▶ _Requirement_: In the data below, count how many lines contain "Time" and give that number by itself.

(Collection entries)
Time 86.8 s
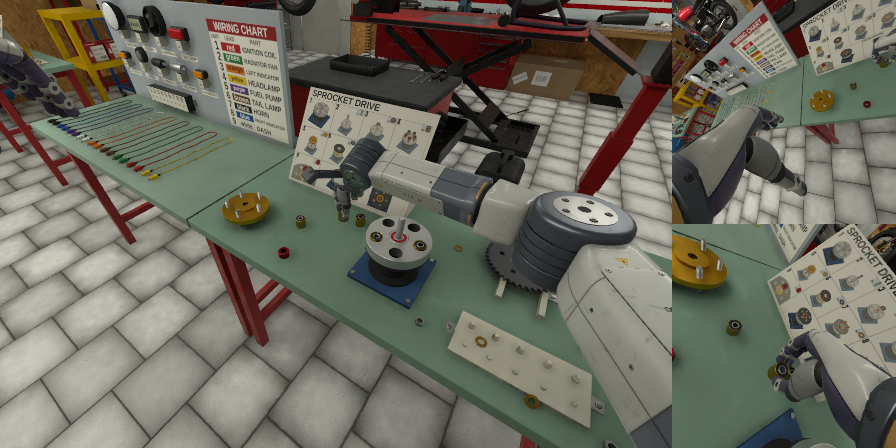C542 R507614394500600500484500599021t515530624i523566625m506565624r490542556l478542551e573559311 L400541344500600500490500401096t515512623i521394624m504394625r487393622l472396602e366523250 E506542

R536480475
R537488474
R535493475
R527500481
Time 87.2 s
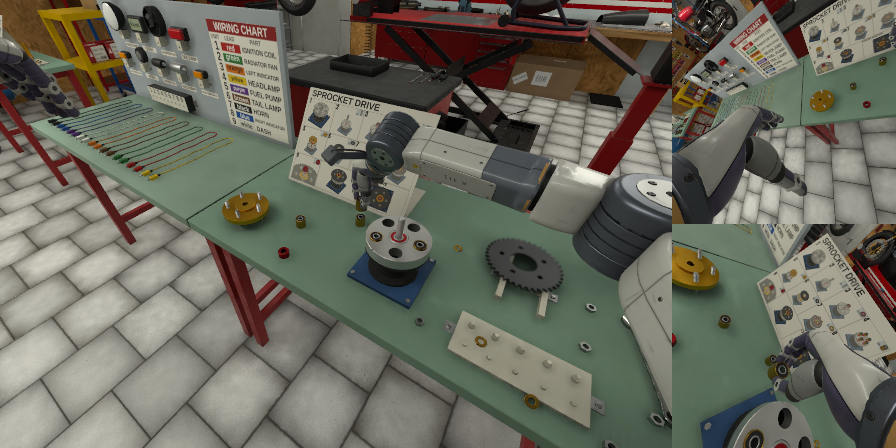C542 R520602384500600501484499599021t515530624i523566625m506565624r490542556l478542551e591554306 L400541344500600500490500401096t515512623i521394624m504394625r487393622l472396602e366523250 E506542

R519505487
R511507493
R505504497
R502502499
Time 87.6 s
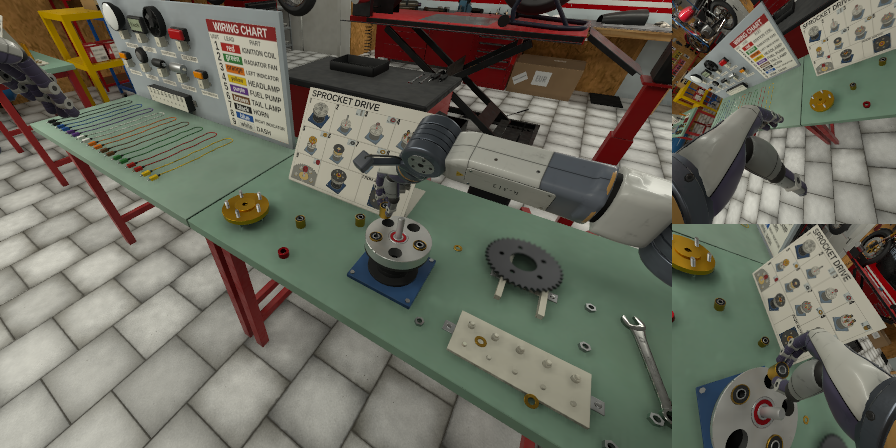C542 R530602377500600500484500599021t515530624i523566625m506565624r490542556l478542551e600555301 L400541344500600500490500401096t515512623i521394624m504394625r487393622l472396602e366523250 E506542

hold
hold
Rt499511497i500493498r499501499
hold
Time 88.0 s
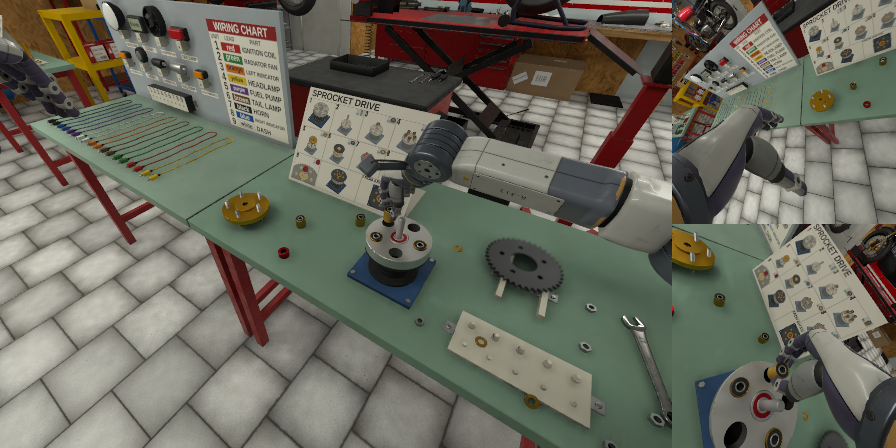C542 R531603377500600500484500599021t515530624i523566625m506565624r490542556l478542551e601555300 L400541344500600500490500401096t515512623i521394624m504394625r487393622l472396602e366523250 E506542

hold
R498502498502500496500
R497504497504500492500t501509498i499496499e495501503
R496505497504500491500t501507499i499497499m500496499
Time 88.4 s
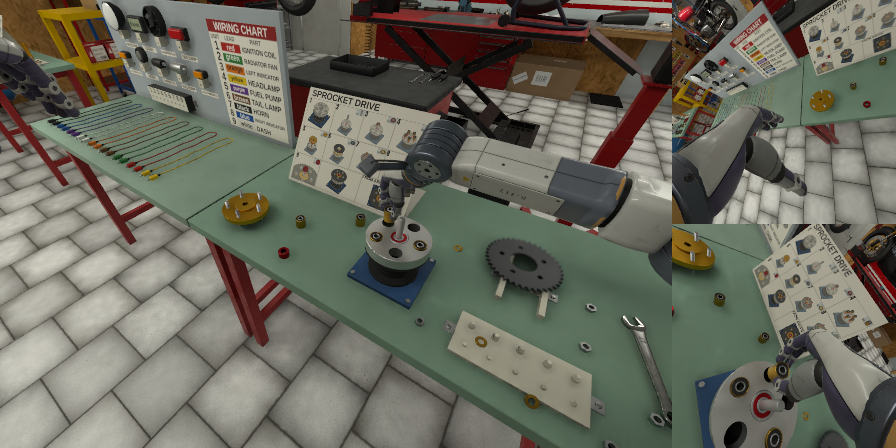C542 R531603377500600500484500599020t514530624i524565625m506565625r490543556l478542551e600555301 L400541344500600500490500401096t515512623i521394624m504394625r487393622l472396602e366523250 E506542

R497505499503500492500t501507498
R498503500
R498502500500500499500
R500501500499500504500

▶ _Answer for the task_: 5